Dermal and oral studies all showed significant lung cancer increase, together with either significant skin cancer and stomach cancer increase respectively.[15] Research, after suspicion of carcinogenicity in benzoyl-chloride producing factories, on ICR mice also showed significant incidence of tumors: skin-cancer(68%) and pulmonary tumors(58%) after applying 2.3 microliter/animal twice weekly for 50 weeks.[16]
In humans only a few cases of lung cancer are linked to either benzoyl chloride or benzotrichloride, although smoking also might have played a role.[17] Both NCI thesaurus and NPT carcinogen reports classify BTC as “reasonably anticipated to be a human carcinogen”, based on limited evidence of carcinogenicity from studies in humans and sufficient evidence of carcinogenicity from studies in experimental animals.[18] [19]
Daphnia magna (a planktonic crustacean) were tested, 24 h-EC50 of 50 mg/L was found. The toxic effects were attributed to HCl formation, as benzotrichloride dissociates rapidly into the far less toxic benzoic acid and HCl on water exposure.
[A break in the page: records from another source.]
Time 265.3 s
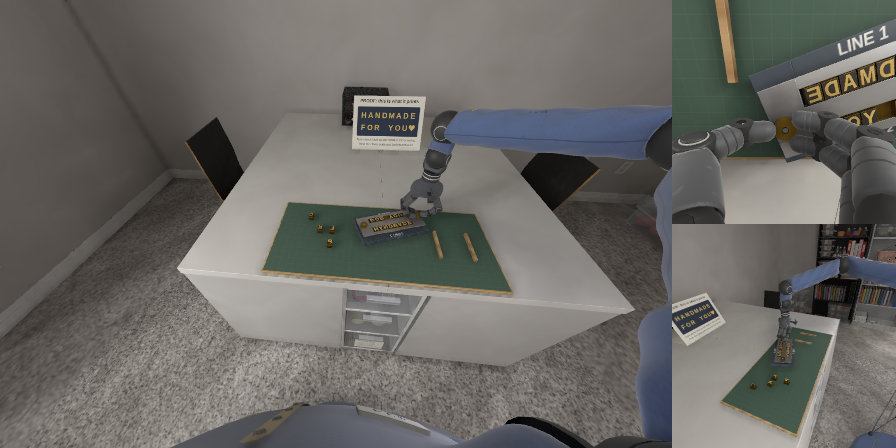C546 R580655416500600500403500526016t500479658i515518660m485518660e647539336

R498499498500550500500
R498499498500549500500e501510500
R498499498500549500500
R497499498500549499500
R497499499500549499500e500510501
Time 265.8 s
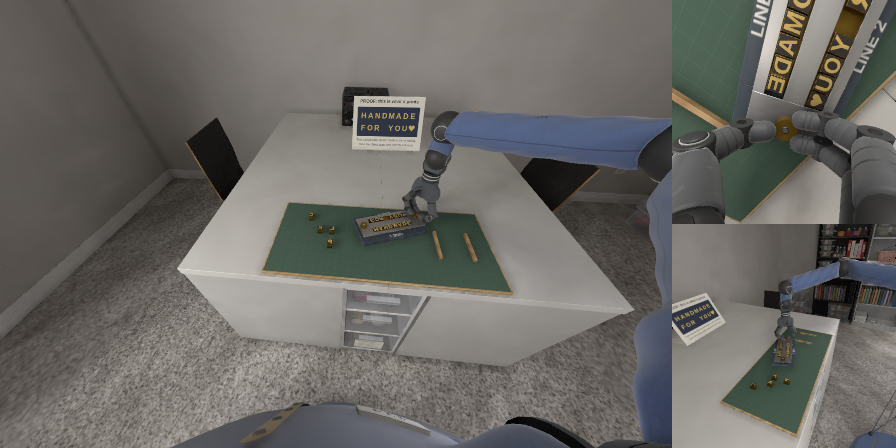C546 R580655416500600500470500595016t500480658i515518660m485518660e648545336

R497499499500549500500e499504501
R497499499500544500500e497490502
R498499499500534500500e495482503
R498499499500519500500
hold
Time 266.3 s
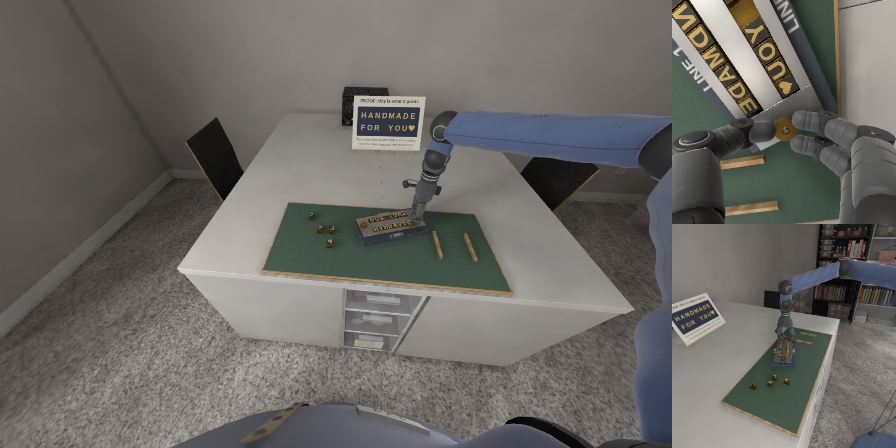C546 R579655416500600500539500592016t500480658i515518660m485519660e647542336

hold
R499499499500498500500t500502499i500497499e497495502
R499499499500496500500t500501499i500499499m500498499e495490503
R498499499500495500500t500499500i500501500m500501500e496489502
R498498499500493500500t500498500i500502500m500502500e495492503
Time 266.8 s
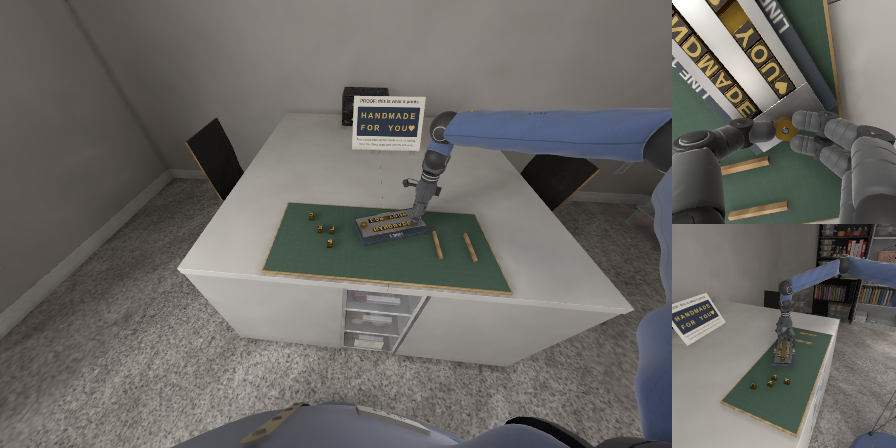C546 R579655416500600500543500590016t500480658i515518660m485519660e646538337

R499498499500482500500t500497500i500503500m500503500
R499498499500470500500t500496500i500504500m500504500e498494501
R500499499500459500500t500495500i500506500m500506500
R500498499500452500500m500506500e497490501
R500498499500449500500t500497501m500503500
Compensating the pH decrease in water from the HCl negated toxic effects, suggesting that water acidification is the reason for the low aquatic life toxicity.[20] Benzoic acid has an EC50 of >100 mg/L towards aquatic life, is readily biodegradable and does not accumulate, so is not regarded as toxic towards aquatic life.
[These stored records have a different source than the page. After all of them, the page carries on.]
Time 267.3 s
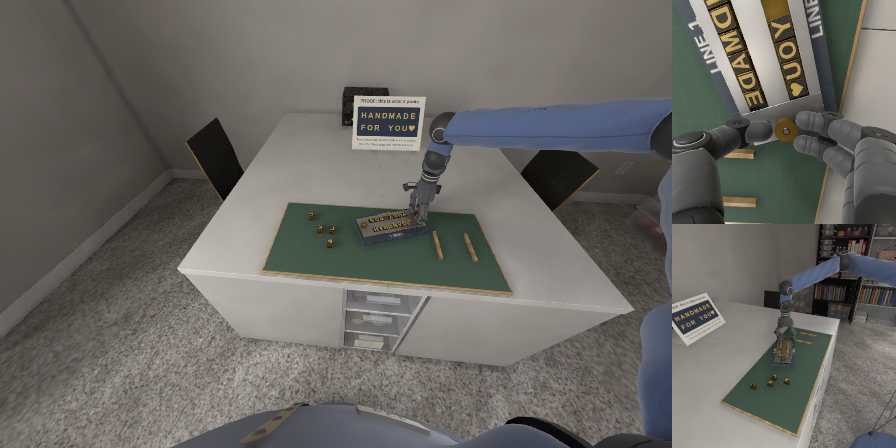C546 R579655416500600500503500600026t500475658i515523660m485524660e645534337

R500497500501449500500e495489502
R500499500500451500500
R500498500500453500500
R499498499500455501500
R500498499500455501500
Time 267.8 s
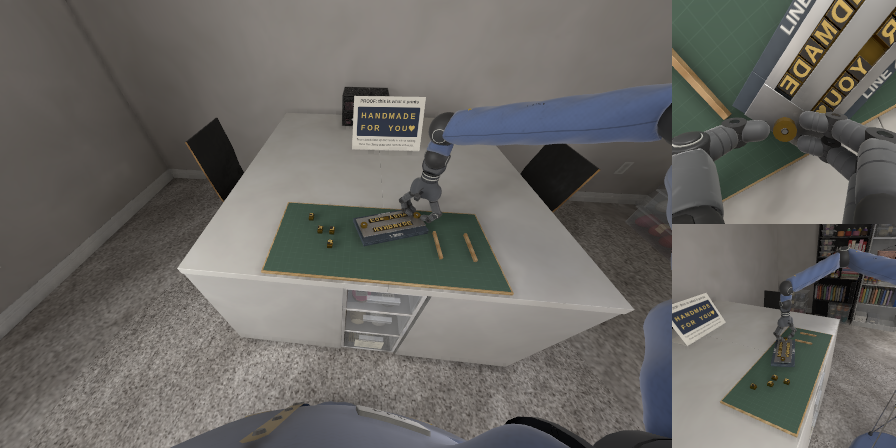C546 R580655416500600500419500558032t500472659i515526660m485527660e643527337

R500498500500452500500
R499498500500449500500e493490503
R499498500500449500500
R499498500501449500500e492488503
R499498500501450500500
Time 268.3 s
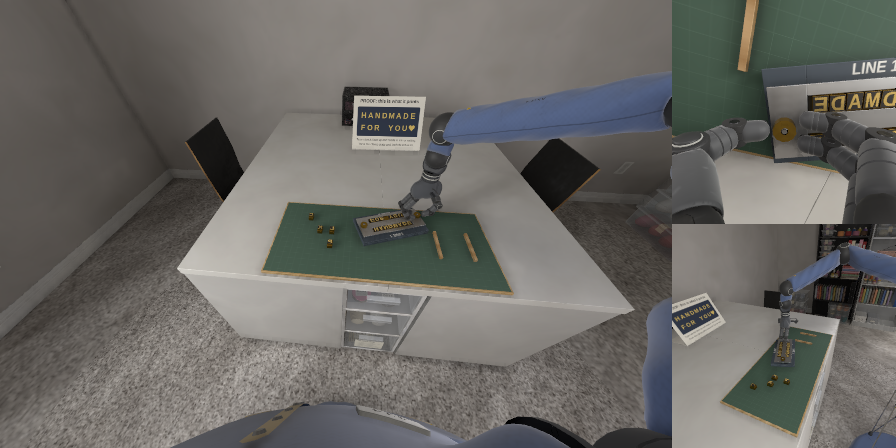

No extensive studies were done on fertility effects. As the carcinogenic potential on its own already warrants extensive restrictions, no additional restrictions are needed for effect on fertility, although the genotoxic properties suggest that fertility might be affected.
Part of the toxicity of benzotrichloride can be explained by its hydrolysis to benzoic acid, whose further metabolism can cause toxic effects. Benzoyl-CoA formation can deplete acetyl-CoA levels, hampering processes requiring acetyl-CoA, like gluconeogenesis via pyruvate carboxylase.[21] Hepatic ATP levels are also lowered by 70-80%, at doses of 720–1440 mg/kg benzoic acid via intraperitoneal injection, by reducing acetyl-CoA availability for ATP production, which can have a wide range of consequences for affected cells. Ammonia toxicity can be amplified by benzoic acid, as it inhibits ureagenesis, reducing ammonia detoxification. Furthermore, benzoic acid can displace bilirubin from the albumins, posing a risk of bilirubin toxicity, as it diffuses into tissues.
Benzoic acid was shown to be genotoxic in vitro.[22] Benzoic acid therefore might have a role in benzotrichloride carcinogenicity, but benzotrichloride has more carcinogenic potential than benzoic acid, suggesting that an intermediate in hydrolysis is responsible for at least part of the carcinogenicity.[1] Research showed that the mutagenicity was not caused by reactive oxygen species (ROS) increase, but it did not elucidate what metabolite was the main carcinogen.[23]